Let’s practice the first two ideas with some informal examples. The bike_users data is from the same source as the bikes data in Chapter 9. Like the bikes data, it includes information about daily Capital Bikeshare ridership. Yet bike_users contains data on both registered, paying bikeshare members (who tend to ride more often and use the bikes for commuting) and casual riders (who tend to just ride the bikes every so often):

data(bike_users)
bike_users %>%
group_by(user) %>%
tally()
# A tibble: 2 x 2
user           n
<fct>      <int>
1 casual       267
2 registered   267

We’ll use this data as a whole and to examine patterns among casual riders alone and registered riders alone:

bike_casual <- bike_users %>%
filter(user == "casual")
bike_registered <- bike_users %>%
filter(user == "registered")

To begin, let $$Y_c$$ denote the number of casual riders and $$Y_r$$ denote the number of registered riders on a given day. As with model (11.4), consider an analysis of ridership in which we have two predictors, one quantitative and one categorical: temperature ($$X_1$$) and weekend status ($$X_2$$). The observed relationships of $$Y_c$$ and $$Y_r$$ with $$X_1$$ and $$X_2$$ are shown below. Syntax is included for the former and is similar for the latter.

ggplot(bike_casual, aes(y = rides, x = temp_actual, color = weekend)) +
geom_smooth(method = "lm", se = FALSE) +
labs(title = "casual riders")

In their relationship with casual ridership $$Y_c$$ (left), it seems that temperature and weekend status do interact.
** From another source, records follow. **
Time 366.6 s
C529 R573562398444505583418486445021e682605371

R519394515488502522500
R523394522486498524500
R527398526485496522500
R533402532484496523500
Ridership increases with temperature on both weekends and weekdays, yet the rate of this increase differs, being more rapid on weekends. In contrast, in their relationship with registered ridership $$Y_r$$ (right), it seems that temperature and weekend status do not interact. Ridership increases with temperature at roughly the same rate on weekends and weekdays. Both observations make sense. Whereas registered riders tend to be more utility driven in their bikeshare use, casual riders tend to hop on for more occasional fun. Thus, casual ridership, more than registered ridership, might see disproportional increases in ridership on warm weekends than on warm weekdays.
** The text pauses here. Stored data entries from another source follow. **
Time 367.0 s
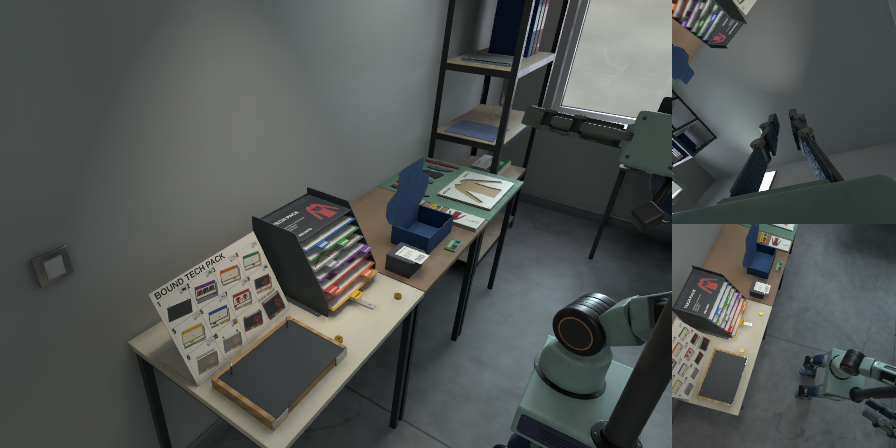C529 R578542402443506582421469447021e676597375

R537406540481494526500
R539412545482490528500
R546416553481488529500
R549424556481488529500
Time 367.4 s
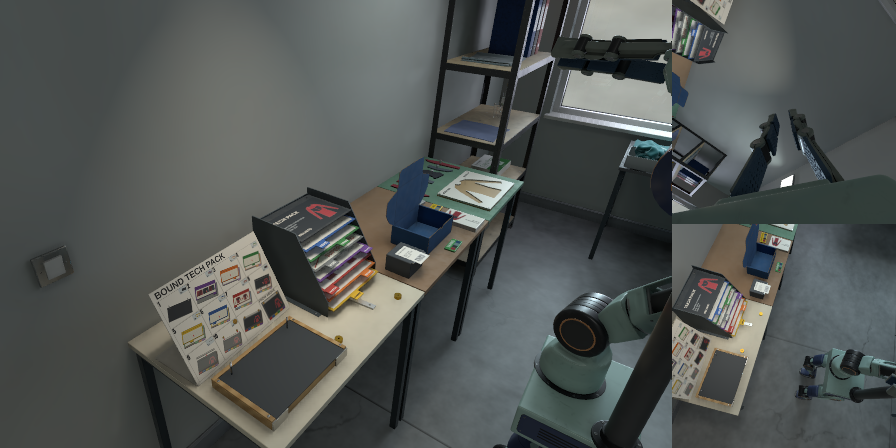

Next, in a model of casual ridership $$Y_c$$, suppose that we have two quantitative predictors: temperature ($$X_1$$) and humidity ($$X_2$$). Figure 11.15 takes two approaches to visualizing this relationship. The left plot utilizes color, yet the fact that this relationship lives in three dimensions makes it more challenging to identify any trends. For visualization purposes then, one strategy is to “cut” one predictor (here humidity) into categories (here high and low) based on its quantitative scale (Figure 11.15 right). Though “cutting” or “discretizing” humidity greatly oversimplifies the relationship among our original variables, it does reveal a potential interaction between $$X_1$$ and $$X_2$$. Mainly, it appears that the increase in ridership with temperature is slightly quicker when the humidity is low. If you’ve ever biked in warm, humid weather, this makes sense. High humidity can make hot weather pretty miserable. Our plots provide evidence that other people might agree.
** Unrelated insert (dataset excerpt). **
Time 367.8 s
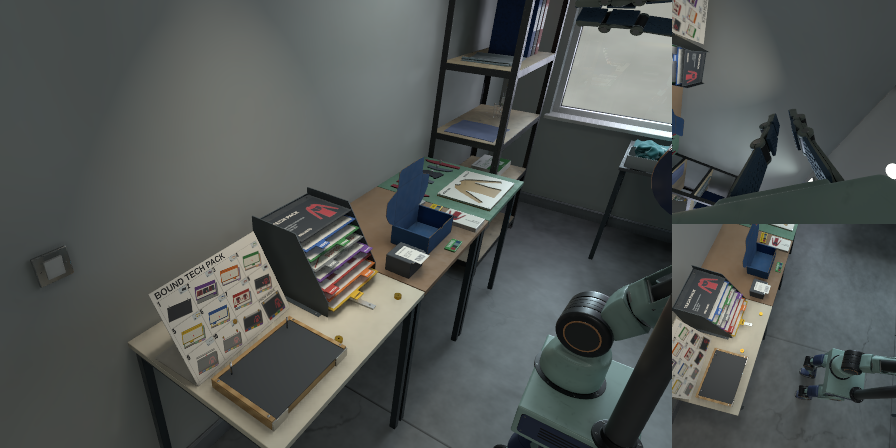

ggplot(bike_casual, aes(y = rides, x = temp_actual, color = humidity)) +
geom_point()

ggplot(bike_casual,
aes(y = rides, x = temp_actual,
color = cut(humidity, 2, labels = c("low","high")))) +
geom_smooth(method = "lm", se = FALSE) +
labs(color = "humidity_level") +
lims(y = c(0, 2500))

Finally, consider what it would mean for categorical predictors to interact. Let’s model $$Y$$, the total ridership on any given day, by three potential predictors: user type $$X_1$$ (casual or registered), weather category $$X_2$$, and weekend status $$X_3$$. The three weather categories here range from “1,” pleasant weather, to “3,” more severe weather. Figure 11.16 plots $$Y$$ versus $$X_1$$ and $$X_2$$ (left) and $$Y$$ versus $$X_1$$ and $$X_3$$ (right). Upon examining the results, take the following quiz.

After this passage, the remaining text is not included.